How Pufferfish Developed Its Unusual Spines

Pufferfish are known for their strange and extreme skin ornaments, but how they came to possess the spiky skin structures known as spines has largely remained a mystery. Now, researchers have identified the genes responsible for the evolution and development of pufferfish spines in a study published online on July 25, 2019 in iScience. The open-access article is titled “Evolution and Developmental Diversity of Skin Spines in Pufferfishes.” It turns out that the process is pretty similar to how other vertebrates get their hair or feathers--and might have allowed the pufferfish to fill unique ecological niches. "Pufferfish are some of the strangest fish in the ocean, particularly because they have a reduced skeleton, beak-like dentition and they form spines instead of scales--not everywhere, but just in certain patches around the body," says corresponding author Gareth Fraser (@garethjfraser), PhD, an Assistant Professor at the University of Florida. Dr. Fraser and his team followed the development of pufferfish spines in embryos.
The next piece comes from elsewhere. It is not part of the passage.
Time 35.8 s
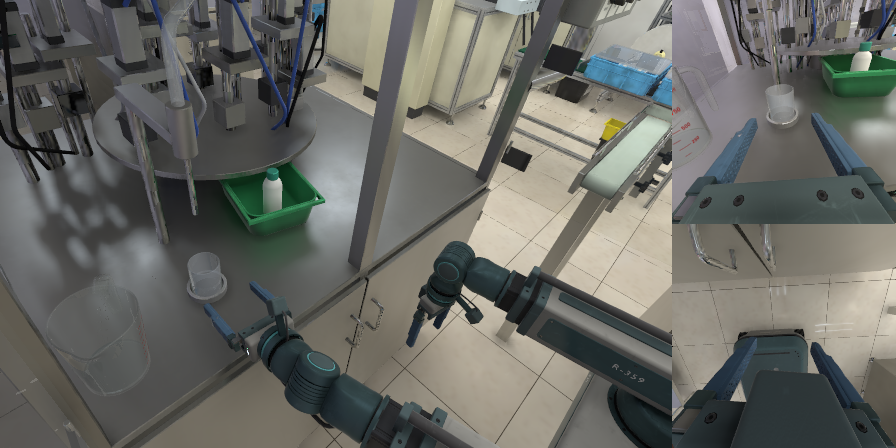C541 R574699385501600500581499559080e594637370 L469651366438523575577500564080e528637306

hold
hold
While the scientists had initially hypothesized that the spines formed from scales--that the pufferfish lost its scale component but retained the spine--they found that the spines are developmentally unique from scales. They also found that the development of pufferfish spines relies on the same network of genes that are commonly expressed within feathers and hairs of other vertebrate animals. "It just blows me away that regardless of how evolutionarily-different skin structures in animals are, they still use the same collection of genes during development," Dr. Fraser says.